I’ll bet you a nickel that the writers these agencies have signed did not respond evasively when asked for their bios.
Professionalism, as I believe I have pointed out several hundred times before, is demonstrated in many ways. Manuscripts that conform to standard format, for instance, or knowing not to call an agency unless there’s some question of requested materials actually having been lost. It is also, unfortunately for those new to the game, demonstrated through familiarity with the basic terms and expectations of the industry.
This is what is known colloquially as a Catch-22: you get into the biz by showing that you know how people in the biz act — which you learn by being in the biz.
So, as you have probably already figured out, “Bio? What’s that?” is not the most advisable response to an agent or editor’s request for one. Nor is hesitating, or saying that you’ll need some time to write one. (You’re perfectly free to take time to write one, of course; just don’t say so up front.)
Why is even hesitation problematic, I hear you ask? (Another terrific question; you really are on the ball today.)
Well, let me put it this way: have you ever walked into a deli on the isle of Manhattan unsure of what kind of sandwich you want to get? When you took the requisite few seconds to collect your thoughts on the crucial subjects of onions and mayo, did the guy behind the counter wait politely for you to state your well-considered preferences, or did he roll his eyes and move on to the next customer?
And did that next customer ruminate at length on the competing joys of ham on rye and pastrami on pumpernickel, soliciting the opinions of other customers with the open-mindedness of Socrates conducting a symposium, or did he just shout over your shoulder, “Reuben with a dill pickle!” with the ultra-imperative diction of an emergency room surgeon calling for a scalpel to perform a tracheotomy with seconds to spare before the patient sustains permanent brain damage from lack of oxygen?
If you frequent the same delis I do when I’m in town, the answers in both cases are emphatically the latter. Perhaps with some profanity thrown in for local color.
NYC-based agents and editors eat in those delis, my friends. They go there to RELAX.
This regional tendency to mistake thoughtful consideration or momentary hesitation, for malingering or even slow-wittedness often comes as an unpleasant shock to those of us who are West Coast bred and born, I must admit. Here in the Pacific Northwest, we like to encourage meditation in daily life; there are retail emporia in the greater Seattle metropolitan area where the Buddha himself could happily hold a full-time job with no significant loss of contemplative time.
Even in retail. “I’m here if you need anything,” the Buddha would say, melting into the background to think. “Just let me know if you have questions about those socks. There’s no rush.”
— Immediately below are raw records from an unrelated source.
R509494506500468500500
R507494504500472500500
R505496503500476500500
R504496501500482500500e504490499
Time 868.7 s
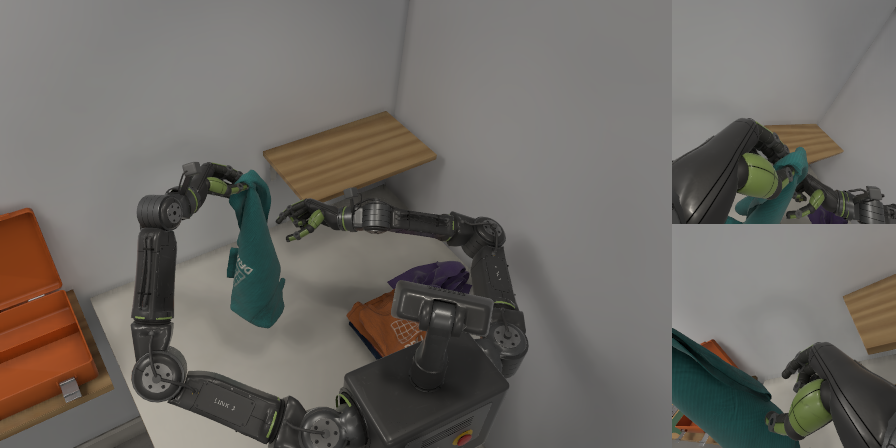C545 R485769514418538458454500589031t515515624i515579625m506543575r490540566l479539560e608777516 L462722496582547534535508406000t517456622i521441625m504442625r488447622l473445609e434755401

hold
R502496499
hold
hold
This is why, in case you have been wondering, NYC-based agents and editors sometimes treat those of us out here like flakes. In certain minds, we’re all wandering around stoned in bellbottoms, offering flowers to strangers at airports, reusing and recycling paper, and spreading pinko propaganda like, “Have a nice day.”
That is, when we’re not writing our books in moss-covered lean-tos, surrounded by yeti in Birkenstocks.
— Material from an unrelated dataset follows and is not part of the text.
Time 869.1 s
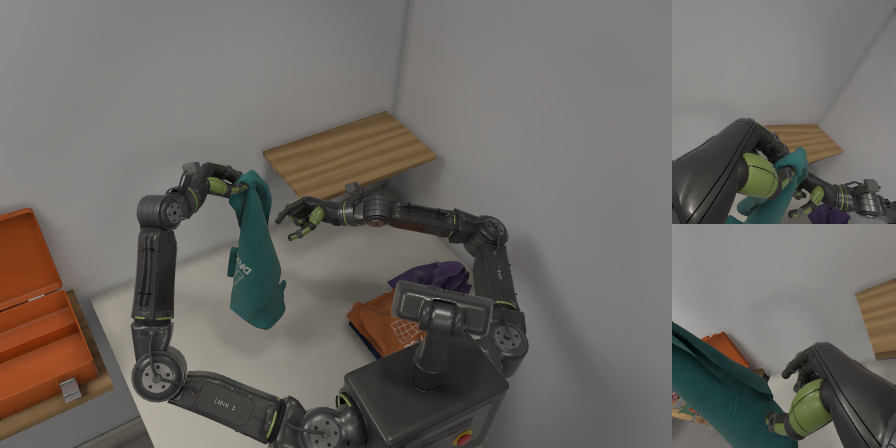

Oh, you laugh, but I’m not entirely sure that my agent understands that I’m not composing my current novel in a yurt. But I’m getting a bit far afield, amn’t I?
My point is, it would behoove you to have an author bio already written by the time you are asked for it, so you will not hesitate for even one Buddha-like, yeti-consulting moment when the crucial request comes.
Take it from the writer who said last winter, “Write a different denouement? Two weeks? Sure — I’ll get right on that.” Make mine tempeh, avocado, and sprouts on sourdough, please, with a side of smoked salmon for my yeti friend here. We’ve got some revision to do.
Or any of the other grump-inducing tasks that are the career writer’s lot. Keep up the good work!